Пш-ш-ш! Вот так прилив энергии! С полчаса я скакала на кровати, потом скатилась по ступенькам на первый этаж и, заявив Честеру: «Мамины штуки очень прикольные!», принялась изображать соседей, истошно хохотать и кататься по полу. Когда в гостиную спустился Дес, я буквально сходила с ума.
— Что, черт возьми, с ней случилось? — спросил он.
— Наверняка мамины таблетки для похудения попробовала! Она про них спрашивала.
— Почему сразу мне не сказал? — загремел Дес и, мгновенно активизировавшись, схватил меня за руки и уложил на диван, поближе к свету. — Открой глаза! — потребовал он, но я продолжала истошно хохотать. — Открой глаза, мать твою! — Он силой разлепил мне веки, и я увидела его смуглое лицо: синеватую от миллиметровой щетины кожу, кустистые брови, выбивающиеся из носа волоски; вблизи было ясно, что оно буквально дышит тревогой. — Придется отвезти ее в больницу! — объявил он, и я, вырвавшись из объятий, взлетела по лестнице, шмыгнула в комнату и заперлась. Потом испуганно забилась в угол: мозги взрывались, словно хлопушки, ноги дергались. Честеру пришлось взламывать дверь… В конце концов Дес решил не отправлять меня в больницу. Я ведь согласилась спуститься вниз и вскоре уже плакала, не в силах сдержать рвоту.

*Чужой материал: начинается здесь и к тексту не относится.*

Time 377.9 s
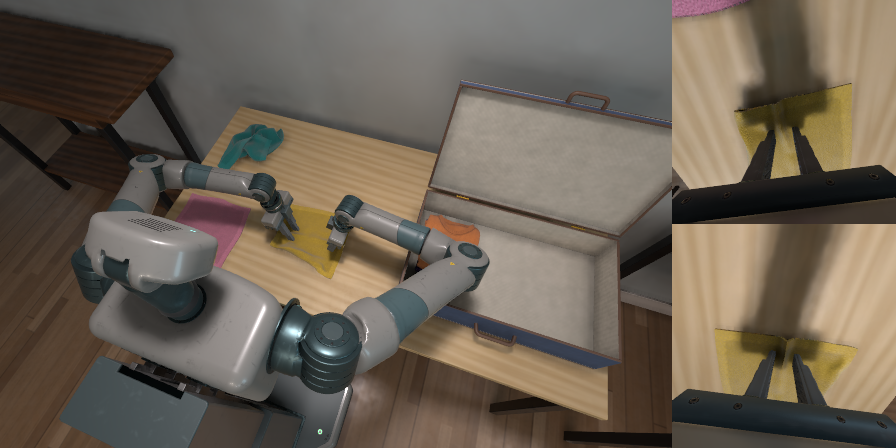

Следующим утром я проснулась в половине десятого. Дом будто замер; спустившись вниз, я нашла Деса в гостиной с чашкой чая и раскрытой газетой.
— Ну как, выспалась? — поинтересовался он.
— Почему ты не разбудил меня к первому уроку?
— После вчерашнего тебе лучше отдохнуть. Милая, то, что ты сделала, очень опасно!
— Если таблетки вправду, опасны, зачем мама их принимает?
— Для мамы опасности действительно нет, она ведь пьет их в небольших количествах, к тому же она взрослая, а не ребенок.
— Но для чего она вообще их пьет?
— Твоя бабушка в свое время очень поправилась, — пояснил Дес. — Вот мама и испугалась, что с ней случится то же самое.
— Так у нее… зависимость? — спросила я, вставив услышанное по телевизору слово.
— Ради бога, Пиппа, садись за стол и ешь свой корнфлекс! Мама зависима не больше чем… чем та белочка.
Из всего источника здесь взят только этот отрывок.